While French farmers have to work within a stack of EU regulations — from the use of pesticides and hormones to environmental criteria and labor laws — it would be difficult to confirm whether Mercosur farms comply with the same standards, even if they agree to abide by them.
“The problem is that agri-food coming from Brazil or other countries doesn’t have the same verification at all, they don’t have controls like France, here we’re checked at all levels,” Massu said, his voice rising, his back against rotisserie chickens slowly turning in the oven. “In countries like that, they do what they want — they’re going to give them antibiotics, they’re going to make them fat with materials that are restricted in France.”

Costa argues the deal’s fragility is partly due to changing priorities after decades of negotiations, with issues like the rise in global protectionism, concern for social and environmental impact, and European sovereignty growing in importance.
French Agriculture Minister Annie Genevard has publicly opposed the EU-Mercosur deal, citing risks of deforestation and health concerns linked to hormone-treated meat. A European Commission audit flagged hormone use in Brazilian beef exports.
President Emmanuel Macron has also criticized the agreement unless South American producers meet EU standards.
Demonstrations aim to pressure the French government and EU officials to block or renegotiate the agreement.
“We know that if there’s a free trade agreement with Mercosur, it will encourage the production of palm oil or more beef, and it will continue to encourage the deforestation of the Amazon,” Costa said. “There’s also the problem of transporting all of this across oceans — there are people who are saying that we must stop buying things from the other side of the world, and that it doesn’t make sense.”
The Covid-19 pandemic and Russia’s war on Ukraine also exposed the importance of Europe becoming more autonomous.
“We discovered that the EU is very fragile, that it’s not capable of producing its own food, its own medicines, that we don’t know how to manufacture electronic chips, we don’t know how to manufacture vaccines — so today there are somewhat geostrategic reflections, which say the objective for the union is to be self-sufficient or sovereign,” Costa said. “Because if there’s another crisis, if the borders are closed again, we will risk finding ourselves in difficulty.”
Some of the EU’s biggest players are enthusiastic about the deal.

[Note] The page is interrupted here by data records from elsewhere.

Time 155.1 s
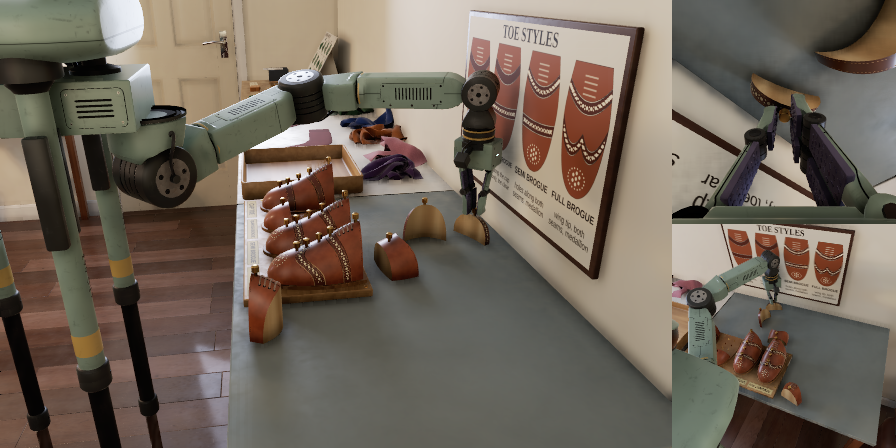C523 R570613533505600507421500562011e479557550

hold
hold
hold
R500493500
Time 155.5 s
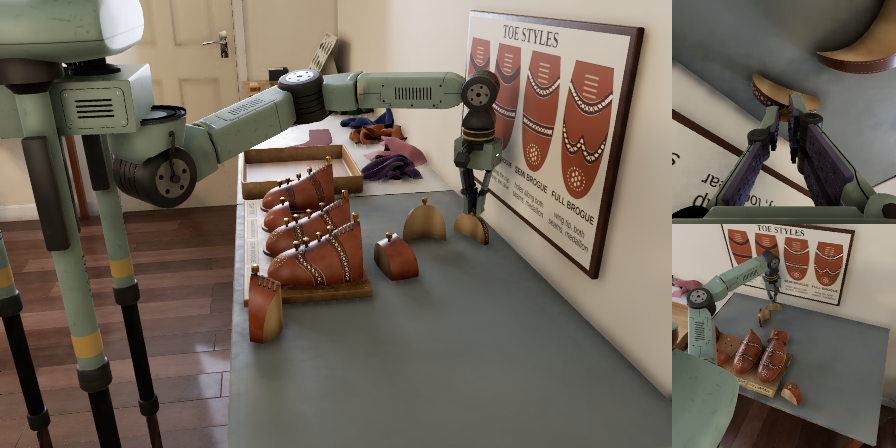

Though Germany originally opposed the agreement — citing concerns on environmental protection and animal welfare — it now leads the pro-deal camp.
Costa says that since with cheap gas from Russia off limits and tariffs from the Trump administration looming, Germany now sees an opportunity to boost its automobile and industrial exports to South America.
German Chancellor Olaf Scholz has previously said, “The Mercosur agreement is groundbreaking for diversifying and strengthening the resilience of our economy." EU Commission president Ursula von der Leyen called the deal “an agreement of great economic and strategic importance.”
Mercosur’s full members have all expressed support for the deal, citing the positive impact it should have on trade and economic growth while diverting reliance away from China.
The EU’s executive European Commission negotiates terms for its 27 member states, which would each have to ratify a signed agreement, giving France and Poland a potential veto.
But the commission is considering splitting the deal into two parts — one solely on trade and economics, and the other on political cooperation initiatives — so it would only take a qualified majority vote to pass. To form a blocking minority in this case, France would have to get at least four member states onboard.
In the runup to the Mercosur summit, France isn’t backing down and the protests are raging on, reminiscent of the economic justice movement in 2018 nicknamed for participants’ safety jackets.
“Now in our work, we don’t live, we survive,” Massu said. “We have to maintain the yellow vests and revolt, stop being sheep.”